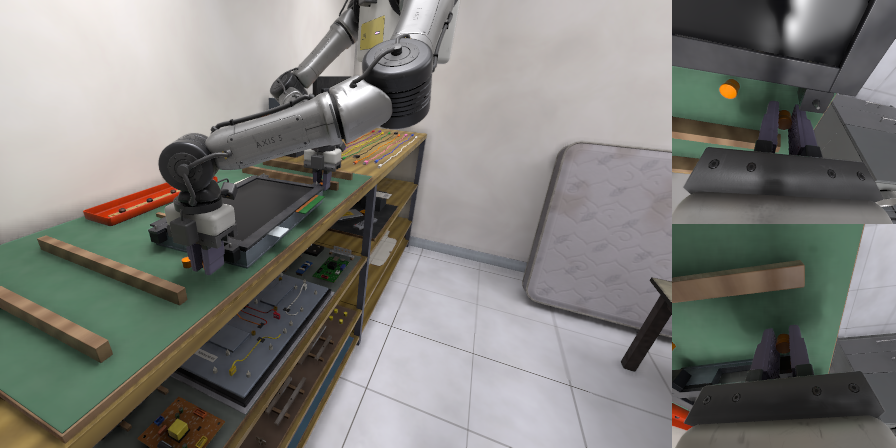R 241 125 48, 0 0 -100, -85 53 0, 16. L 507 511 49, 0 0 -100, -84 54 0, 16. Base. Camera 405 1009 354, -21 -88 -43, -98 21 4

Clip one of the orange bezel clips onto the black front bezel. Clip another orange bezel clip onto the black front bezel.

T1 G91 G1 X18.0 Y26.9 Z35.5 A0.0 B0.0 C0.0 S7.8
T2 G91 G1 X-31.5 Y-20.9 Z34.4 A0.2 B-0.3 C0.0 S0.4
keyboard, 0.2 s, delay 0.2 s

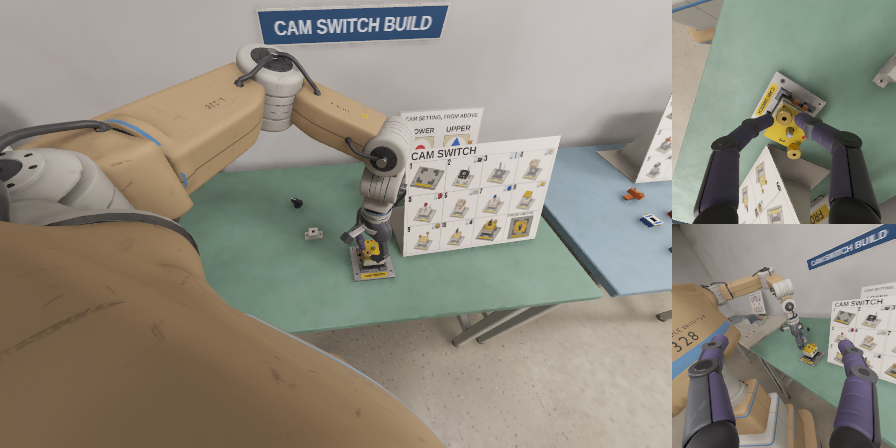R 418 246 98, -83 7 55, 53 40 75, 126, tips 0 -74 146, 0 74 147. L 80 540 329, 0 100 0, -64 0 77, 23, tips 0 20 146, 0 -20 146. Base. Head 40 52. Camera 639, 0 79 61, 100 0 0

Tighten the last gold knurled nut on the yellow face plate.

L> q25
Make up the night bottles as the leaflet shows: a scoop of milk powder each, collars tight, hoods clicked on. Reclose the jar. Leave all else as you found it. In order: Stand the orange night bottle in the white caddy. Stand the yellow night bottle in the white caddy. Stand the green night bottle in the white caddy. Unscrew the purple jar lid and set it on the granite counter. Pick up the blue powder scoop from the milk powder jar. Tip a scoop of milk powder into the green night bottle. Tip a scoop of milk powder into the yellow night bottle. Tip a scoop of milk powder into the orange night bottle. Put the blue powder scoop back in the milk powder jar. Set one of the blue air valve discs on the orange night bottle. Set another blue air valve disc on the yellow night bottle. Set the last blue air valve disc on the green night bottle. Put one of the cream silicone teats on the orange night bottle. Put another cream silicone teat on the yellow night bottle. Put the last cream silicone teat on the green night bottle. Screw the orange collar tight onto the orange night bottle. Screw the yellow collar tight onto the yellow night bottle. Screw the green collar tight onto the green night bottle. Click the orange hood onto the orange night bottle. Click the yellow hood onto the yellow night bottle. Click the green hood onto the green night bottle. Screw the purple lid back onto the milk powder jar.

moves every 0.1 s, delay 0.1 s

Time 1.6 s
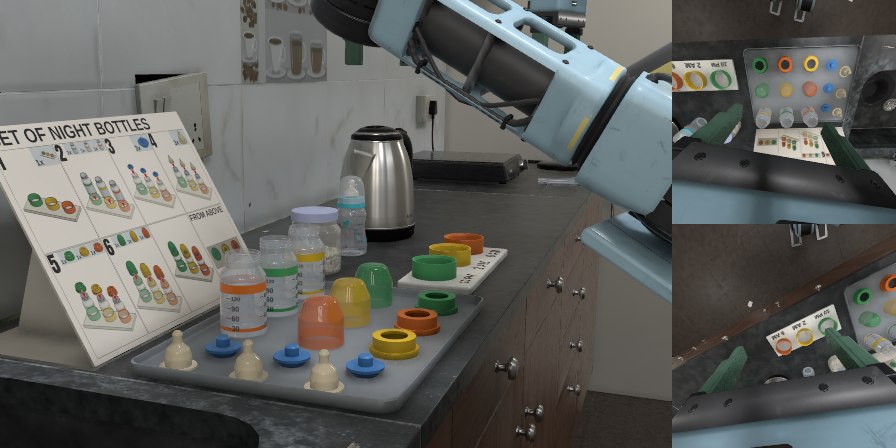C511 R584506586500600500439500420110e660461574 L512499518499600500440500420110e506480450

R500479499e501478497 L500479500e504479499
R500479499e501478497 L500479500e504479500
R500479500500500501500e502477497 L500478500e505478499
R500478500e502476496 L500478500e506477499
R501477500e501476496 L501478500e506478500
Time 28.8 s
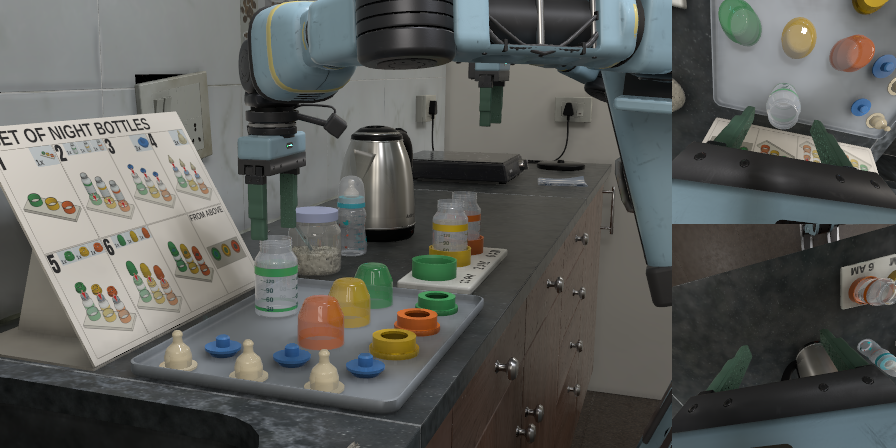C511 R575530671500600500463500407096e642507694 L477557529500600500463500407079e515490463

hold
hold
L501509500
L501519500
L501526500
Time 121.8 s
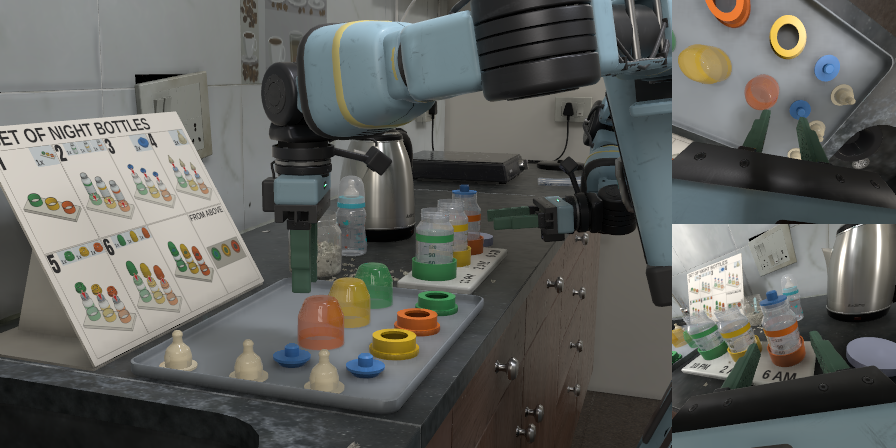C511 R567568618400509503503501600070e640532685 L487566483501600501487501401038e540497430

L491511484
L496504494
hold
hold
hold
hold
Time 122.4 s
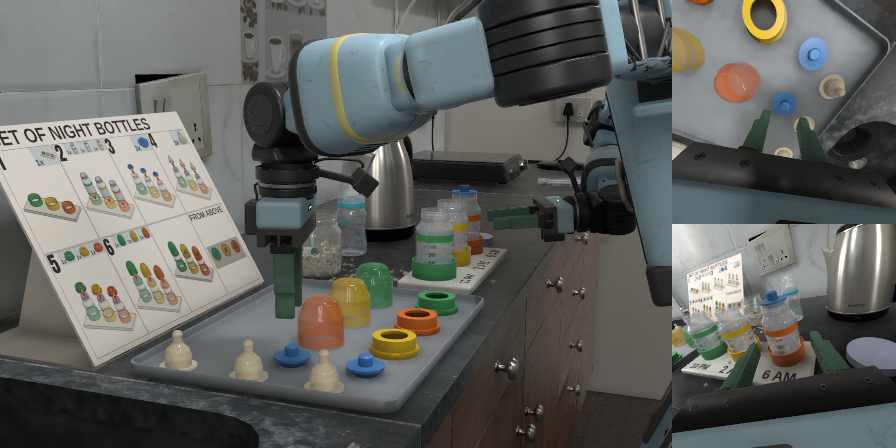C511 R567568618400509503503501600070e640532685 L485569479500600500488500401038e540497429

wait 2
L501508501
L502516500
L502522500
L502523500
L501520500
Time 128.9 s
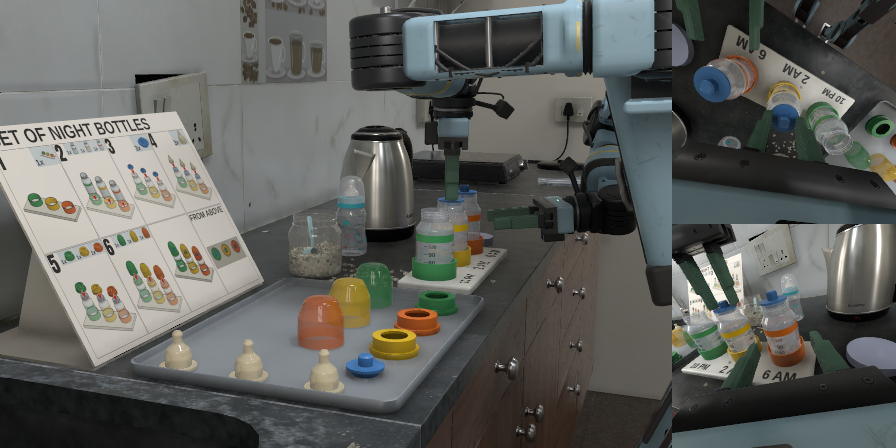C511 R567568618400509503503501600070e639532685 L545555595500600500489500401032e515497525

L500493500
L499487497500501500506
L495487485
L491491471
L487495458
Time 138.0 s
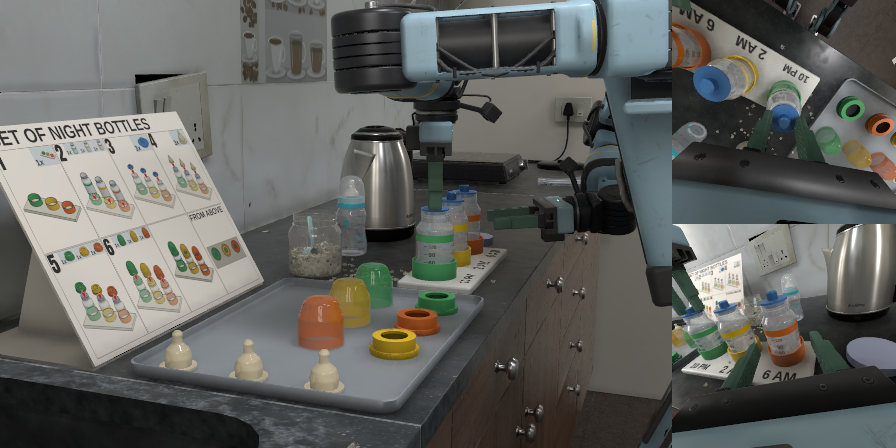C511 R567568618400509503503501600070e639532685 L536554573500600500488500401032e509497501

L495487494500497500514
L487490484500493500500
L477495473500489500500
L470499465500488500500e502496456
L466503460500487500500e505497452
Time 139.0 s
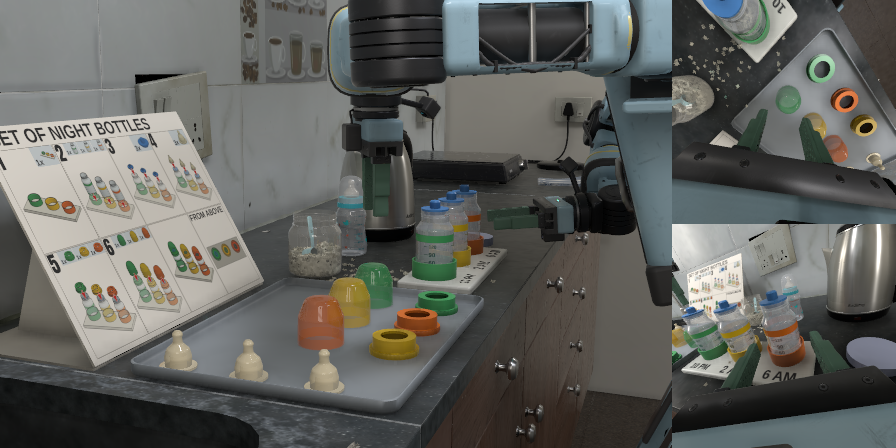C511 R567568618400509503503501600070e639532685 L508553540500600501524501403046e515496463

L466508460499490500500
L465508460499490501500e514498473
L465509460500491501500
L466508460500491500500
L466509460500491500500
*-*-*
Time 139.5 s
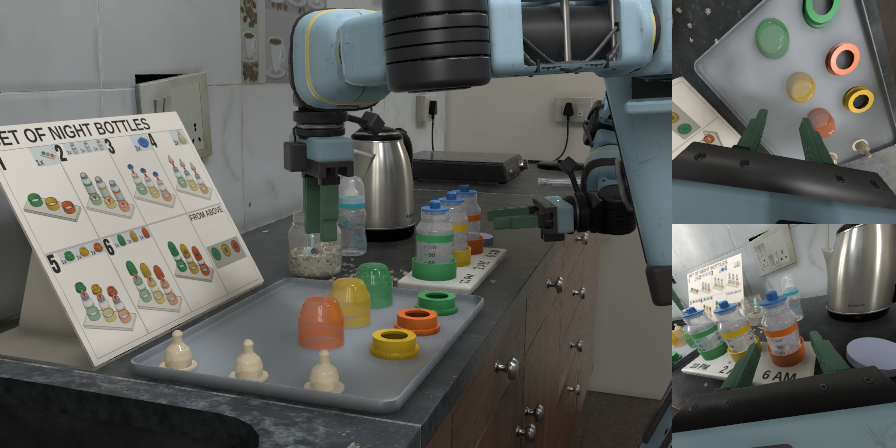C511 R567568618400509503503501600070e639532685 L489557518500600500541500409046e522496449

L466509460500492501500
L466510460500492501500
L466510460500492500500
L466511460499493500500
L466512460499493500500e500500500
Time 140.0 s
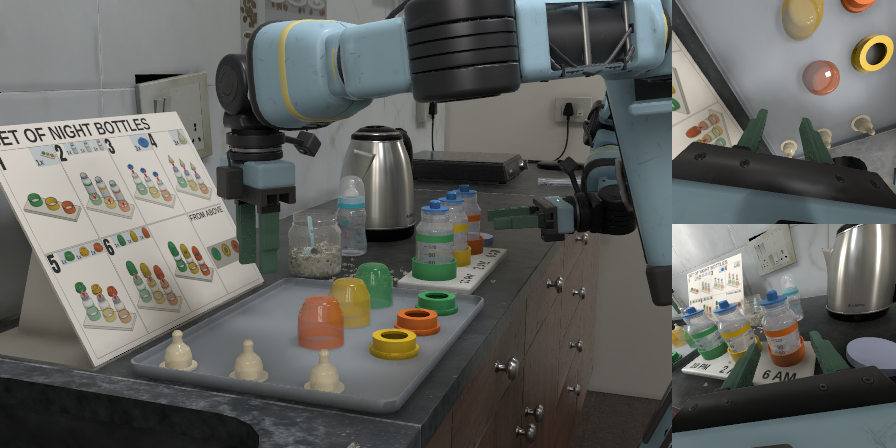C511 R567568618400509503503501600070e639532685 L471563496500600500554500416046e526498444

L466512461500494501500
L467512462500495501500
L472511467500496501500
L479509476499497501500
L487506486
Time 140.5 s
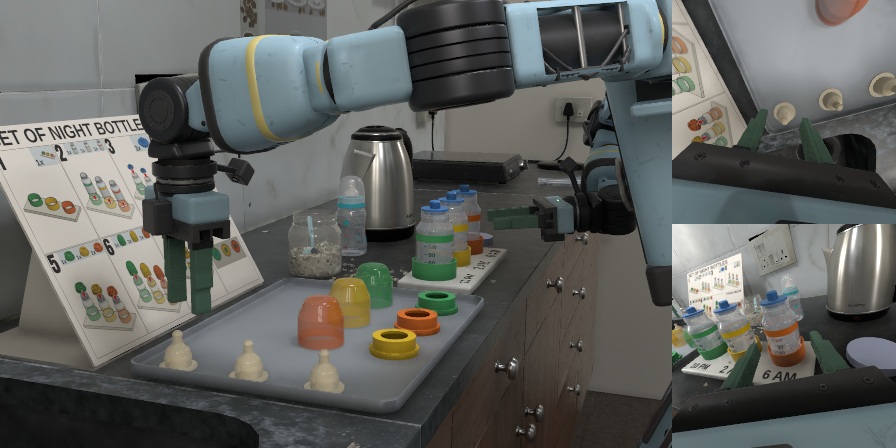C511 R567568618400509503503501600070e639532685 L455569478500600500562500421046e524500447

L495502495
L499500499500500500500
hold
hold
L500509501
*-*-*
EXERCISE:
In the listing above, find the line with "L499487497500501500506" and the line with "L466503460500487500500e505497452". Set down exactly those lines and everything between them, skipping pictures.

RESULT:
L499487497500501500506
L495487485
L491491471
L487495458
Time 138.0 s
C511 R567568618400509503503501600070e639532685 L536554573500600500488500401032e509497501

L495487494500497500514
L487490484500493500500
L477495473500489500500
L470499465500488500500e502496456
L466503460500487500500e505497452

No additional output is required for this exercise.